Exploring web archives as data: An introduction to data analysis and instruction

National Gallery of Art Library | July 25, 2023

Photo of the National Gallery of Art's East Building in 2018

The Internet Archive and the New York Art Resources Consortium (NYARC) invite applications for Exploring web archives as data: An introduction to data analysis and instruction. The daylong workshop will be hosted by the National Gallery of Art Library in Washington, DC, on July 25, 2023, preceding ARCHIVES*RECORDS 2023.

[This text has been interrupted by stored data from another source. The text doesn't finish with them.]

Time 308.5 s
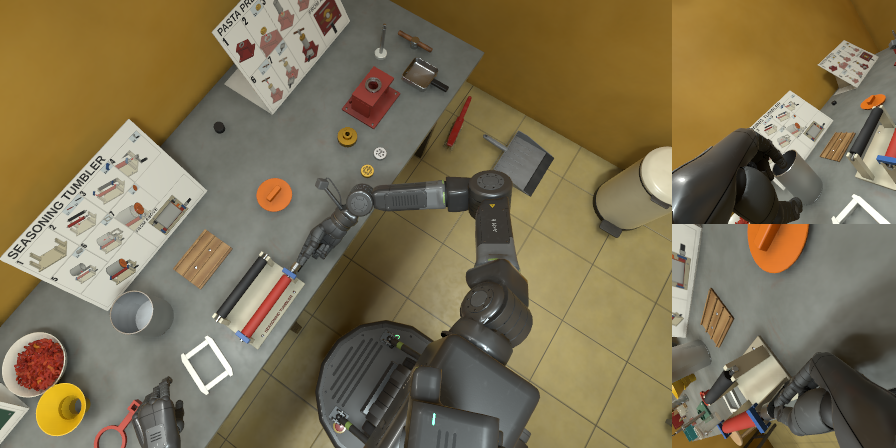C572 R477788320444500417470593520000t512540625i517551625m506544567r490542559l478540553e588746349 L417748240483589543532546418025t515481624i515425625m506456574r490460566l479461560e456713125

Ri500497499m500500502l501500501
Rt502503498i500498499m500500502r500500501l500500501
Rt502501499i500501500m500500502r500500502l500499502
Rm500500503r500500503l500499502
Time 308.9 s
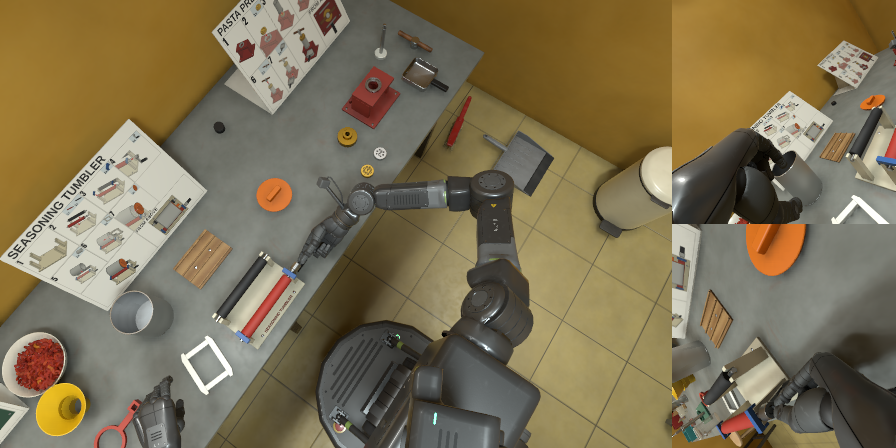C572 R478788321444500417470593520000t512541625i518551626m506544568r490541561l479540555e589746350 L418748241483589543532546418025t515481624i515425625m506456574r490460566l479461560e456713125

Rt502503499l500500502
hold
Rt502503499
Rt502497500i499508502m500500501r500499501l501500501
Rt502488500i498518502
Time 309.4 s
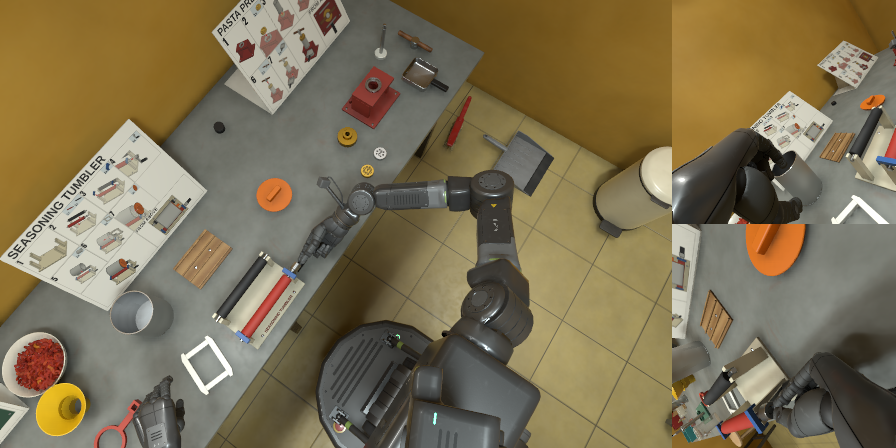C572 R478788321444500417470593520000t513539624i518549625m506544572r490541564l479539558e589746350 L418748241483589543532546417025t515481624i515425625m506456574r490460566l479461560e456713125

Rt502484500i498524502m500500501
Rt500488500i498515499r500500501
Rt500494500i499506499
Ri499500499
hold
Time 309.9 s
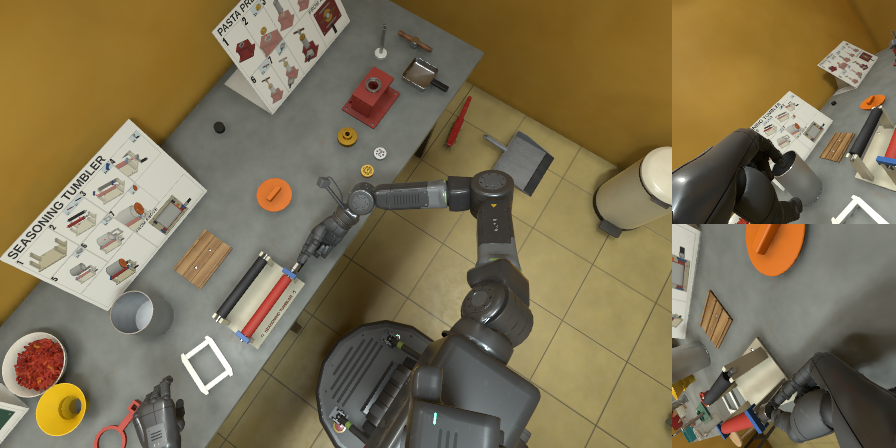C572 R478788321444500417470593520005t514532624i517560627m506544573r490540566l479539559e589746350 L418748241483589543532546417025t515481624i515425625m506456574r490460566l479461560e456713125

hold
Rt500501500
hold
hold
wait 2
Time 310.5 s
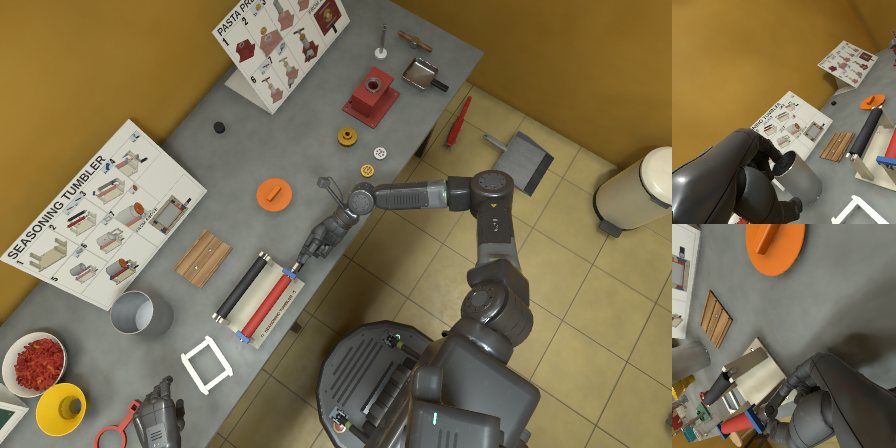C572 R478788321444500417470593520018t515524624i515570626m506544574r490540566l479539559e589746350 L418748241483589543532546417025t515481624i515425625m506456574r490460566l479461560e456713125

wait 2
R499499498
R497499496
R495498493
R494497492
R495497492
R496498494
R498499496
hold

Every day, significant cultural production occurs globally across the web. As a medium that can be both the repository for records and a form of record itself, the web presents challenges of scale and complexity for those that seek to preserve modern history and integrate it in research and teaching.

Participants in this workshop will learn web archive research use cases, how to create archival research collections from the web, and how to analyze web archive collection data computationally. They will gain hands-on experience using the Internet Archive’s software services Archive-It and ARCH, and widely supported tools for cultural data exploration and visualization. Workshop materials will include web archive data collected by the Collaborative ART Archive (CARTA).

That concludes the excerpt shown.